Now it is time to calculate the price of shares in Topgolf Callaway Brands. I perform three different calculations that I learned at a Phil Town seminar. The first is called the Margin of Safety price, which is calculated based on earnings per share (EPS), estimated future EPS growth, and estimated future price-to-earnings ratio (P/E). The minimum acceptable rate of return is 15%. I chose to use an EPS of 0,82, which is from 2022. I have selected a projected future EPS growth rate of 15% (Finbox estimates EPS to grow by 15,1%). Additionally, I have chosen a projected future P/E ratio of 30, which is twice the growth rate. This decision is based on the fact that Topgolf Callaway Brands has historically had a higher P/E ratio. Lastly, our minimum acceptable rate of return is already set at 15%. Doing the calculations, we come up with the sticker price (some call it fair value or intrinsic value) of $24,60. We want to have a margin of safety of 50%, so we will divide it by 2. This means that we want to buy Topgolf Callaway Brands at a price of $12,30 (or lower, obviously) if we use the Margin of Safety price.

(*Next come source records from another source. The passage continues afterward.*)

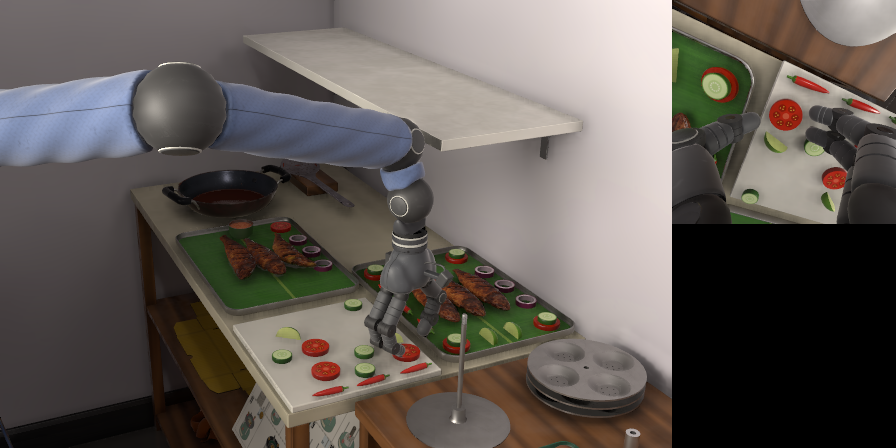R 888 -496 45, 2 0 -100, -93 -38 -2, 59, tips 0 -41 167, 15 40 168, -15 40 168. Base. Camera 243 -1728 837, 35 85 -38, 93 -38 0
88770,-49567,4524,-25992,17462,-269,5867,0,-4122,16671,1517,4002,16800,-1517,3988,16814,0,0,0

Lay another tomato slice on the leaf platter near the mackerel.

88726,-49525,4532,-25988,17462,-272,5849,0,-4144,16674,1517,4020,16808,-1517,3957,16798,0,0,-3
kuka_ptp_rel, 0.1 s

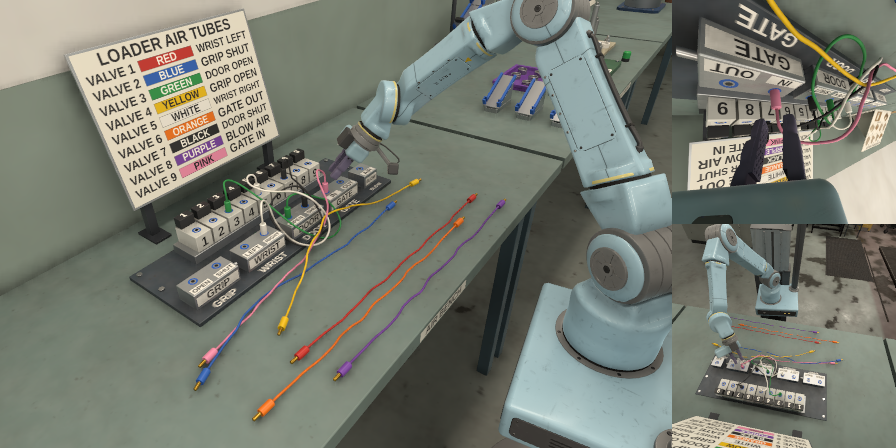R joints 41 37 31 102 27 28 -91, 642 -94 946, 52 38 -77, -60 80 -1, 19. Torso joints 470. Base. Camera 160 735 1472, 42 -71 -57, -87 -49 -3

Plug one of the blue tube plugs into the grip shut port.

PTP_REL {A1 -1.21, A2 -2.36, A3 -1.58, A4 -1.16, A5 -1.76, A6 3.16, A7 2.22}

The second calculation is called the Ten Cap price. The rate of return that an owner of a company (or stock) receives on the purchase price of the company is essentially its return on investment. The return should be at least 10% annually, and I calculate it as follows: The operating cash flow last year was -9, and capital expenditures were 556. I attempted to review their annual report to determine the percentage of capital expenditures allocated to maintenance. I couldn't find it, but as a rule of thumb, you can expect that 70% of the capital expenditures will be allocated for maintenance purposes. This means that we will use 389 in our calculations. The tax provision was -53,2. We have 184,7 outstanding shares. Since all numbers are negative, it is not possible to perform the Ten Cap calculation.


The final calculation is called the Payback Time price. It is a calculation based on the free cash flow per share. However, Topgolf Callaway Brands had a Free Cash Flow Per Share of $-3,07. Thus, it is not possible to make the Payback Time calculation.


I believe that Topgolf Callaway Brands is an interesting company. And while we don't have much information about the management team, I am confident that they are well-equipped to lead Topgolf Callaway Brands moving forward. This confidence stems from their extensive experience in the industry. Topgolf Callaway Brands is facing some short-term risks due to the current economic conditions, which could adversely impact its results in the near future. Competition is a long-term risk for Topgolf Callaway Brands as they face competition in all of their segments. However, their Golf Equipment and Active Lifestyle brands have moats that should protect them from competition, while Topgolf offers a unique experience that none of their competitors can replicate. The high debt is concerning, but management has mentioned that they will use the positive free cash flow to pay off debt. What makes Topgolf Callaway Brands intriguing is their growth across all segments, and the anticipated margin improvements that will result in positive free cash flow by 2023. Furthermore, they are a dominant player in off-course golfing, which is a capital-intensive business. This implies that there are high barriers to entry. It is also worth noting that insiders have bought shares above the current trading price over the last 12 months. I believe that investing in Topgolf Callaway Brands could be interesting, but due to its low return on invested capital (ROIC) and the current short-term uncertainty, I would only consider buying it if it is priced at a 50% discount to its intrinsic value. This means that I would purchase Topgolf Callaway Brands below the Margin of Safety price at $12,30.